3年ぶり海外遠征は世界へのチャンス 野心燃やすU-19日本代表MF中村仁郎への期待
U-19日本代表が参加し、5月31日に初戦を迎える第48回モーリスレベロトーナメント(旧トゥーロン国際大会)。2019年以来の海外遠征に向け、並々ならぬ野心を前面に押し出すのが、ガンバ大阪で売り出し中のMF中村仁郎だ。

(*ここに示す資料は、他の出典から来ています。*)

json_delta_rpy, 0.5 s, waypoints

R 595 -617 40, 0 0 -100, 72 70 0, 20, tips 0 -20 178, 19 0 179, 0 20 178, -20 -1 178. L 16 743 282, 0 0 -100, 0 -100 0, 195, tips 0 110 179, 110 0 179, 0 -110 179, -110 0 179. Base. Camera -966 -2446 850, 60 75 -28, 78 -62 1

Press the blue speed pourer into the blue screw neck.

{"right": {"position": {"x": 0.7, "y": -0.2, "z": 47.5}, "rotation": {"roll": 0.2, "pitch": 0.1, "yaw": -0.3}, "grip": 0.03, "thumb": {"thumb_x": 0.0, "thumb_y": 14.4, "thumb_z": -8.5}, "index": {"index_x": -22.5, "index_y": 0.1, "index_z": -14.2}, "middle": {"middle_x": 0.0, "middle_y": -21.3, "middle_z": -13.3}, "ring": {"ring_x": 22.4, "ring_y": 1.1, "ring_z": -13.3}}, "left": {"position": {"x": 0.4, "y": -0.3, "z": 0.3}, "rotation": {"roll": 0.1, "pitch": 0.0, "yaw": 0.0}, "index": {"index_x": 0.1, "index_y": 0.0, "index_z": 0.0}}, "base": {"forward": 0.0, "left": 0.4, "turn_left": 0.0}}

しかしながら、若き新星も2020年以降のコロナ禍で世界の舞台から2年半も遠ざかってしまった。日本サッカー協会の反町康治技術委員長が「U-16代表が今月の欧州遠征でノルウェーやルーマニアといったトップではない国に勝てなかった。それだけ強豪との差が広がっているということだ」と危機感を募らせたが、中村のような海外志向の強い人間にとっては耳の痛い話。欧州を見れば、ジャマル・ムシアラ(バイエルン)、ジュード・ベリンガム(ドルトムント)ら同世代の逸材が異彩を放っていることもあり、焦燥感を募らせているに違いない。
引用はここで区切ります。